According to the pricing and regulatory mechanism of the papermaking industry, while striving to improve energy-saving and emission-reduction technologies in the production process, the papermaking industry can also truly achieve low-carbon production by effectively interacting with upstream forestry and integrating forestry and paper.
The so-called forestry and paper integration, its core lies in breaking the traditional model of incoordination between forestry and papermaking in the past, making full use of the market to organically combine the four major production factors of land, forestry, pulping and papermaking, and accelerating the construction of wood pulp raw material forest bases of papermaking enterprises, forming a large industry with a virtuous cycle of "using paper to support forests, using forests to promote paper, combining forests and paper, and coordinated development".

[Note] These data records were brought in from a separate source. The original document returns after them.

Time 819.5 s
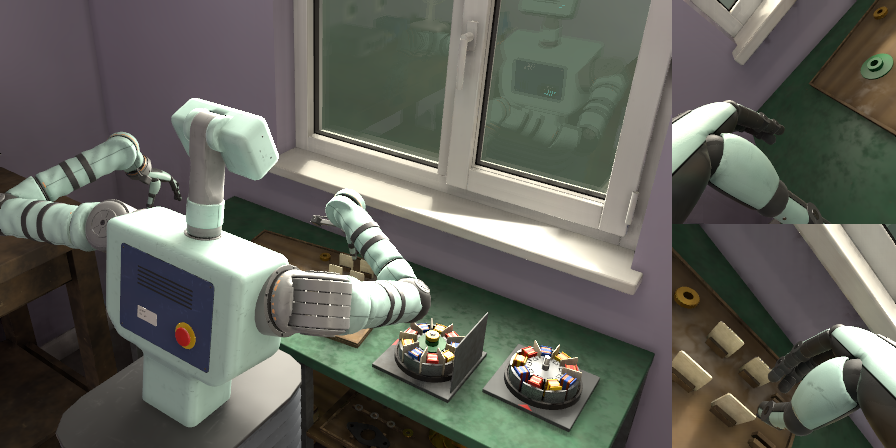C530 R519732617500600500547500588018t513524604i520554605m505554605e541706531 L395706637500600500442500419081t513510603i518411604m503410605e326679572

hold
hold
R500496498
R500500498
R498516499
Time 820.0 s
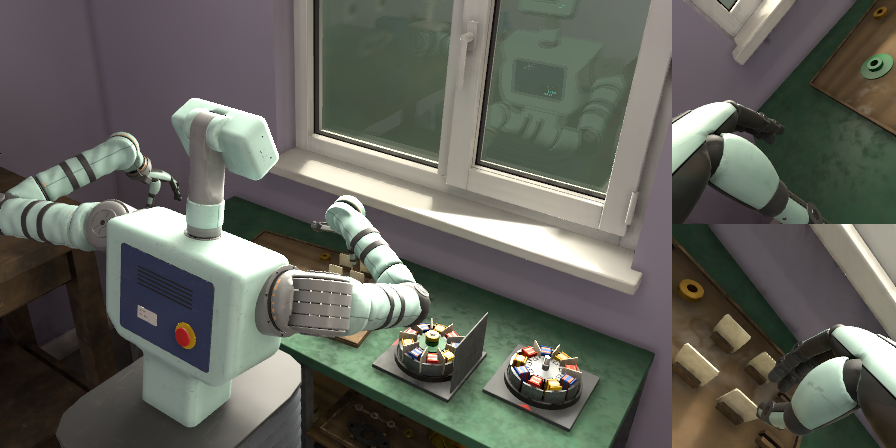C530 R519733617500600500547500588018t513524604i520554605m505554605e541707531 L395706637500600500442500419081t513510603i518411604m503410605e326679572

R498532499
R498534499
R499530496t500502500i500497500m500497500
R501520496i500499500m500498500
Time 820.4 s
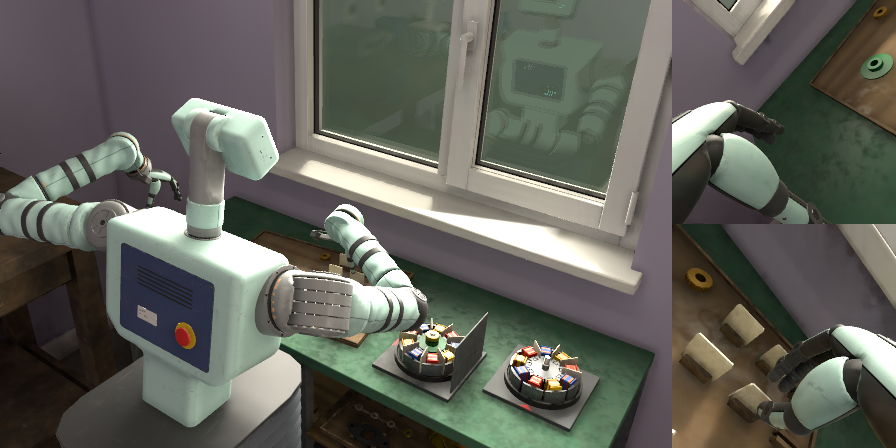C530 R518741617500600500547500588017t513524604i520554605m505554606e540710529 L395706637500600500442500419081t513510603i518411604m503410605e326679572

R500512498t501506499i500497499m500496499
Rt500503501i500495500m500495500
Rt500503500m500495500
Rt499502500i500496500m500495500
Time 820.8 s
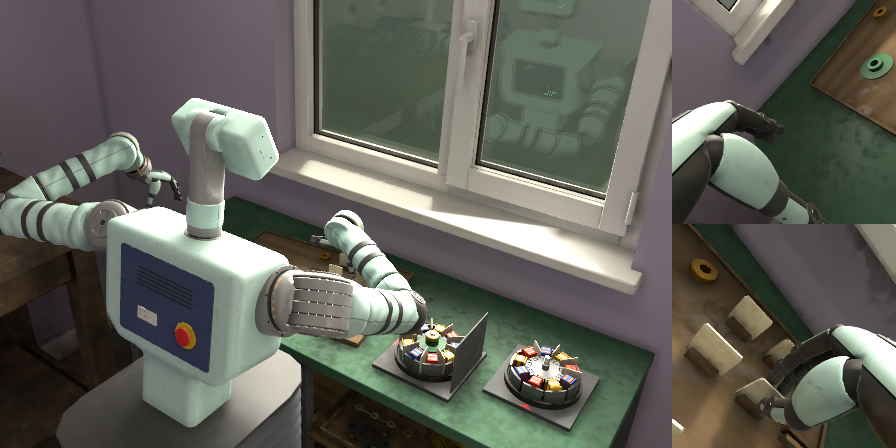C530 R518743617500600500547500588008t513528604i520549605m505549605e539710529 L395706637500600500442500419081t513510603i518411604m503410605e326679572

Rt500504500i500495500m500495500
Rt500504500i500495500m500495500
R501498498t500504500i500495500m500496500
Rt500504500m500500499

Industry insiders believe that "forestry and paper integration" will become the future development direction of the domestic papermaking industry. On the one hand, forestry and paper integration is conducive to the adjustment of the raw material structure of papermaking. Traditional straw pulp papermaking consumes a lot of energy and discharges heavy pollutants, and most of the wood pulp needed by my country's papermaking industry currently relies on imports, which is often controlled by others and very passive. The most effective solution is to produce homemade wood pulp, so developing upstream forestry and building raw material forests is an inevitable choice for the papermaking industry.
On the other hand, forest-paper integration can help the paper industry effectively improve carbon productivity. In the "forest-paper integration" production method, the upstream raw material forest not only provides wood pulp raw materials for downstream papermaking, but also absorbs carbon dioxide, greatly increasing carbon sinks, and can provide biofuels to reduce carbon sources. Some experts even said that the "forest-paper integration" of the paper industry can almost achieve zero carbon dioxide emissions.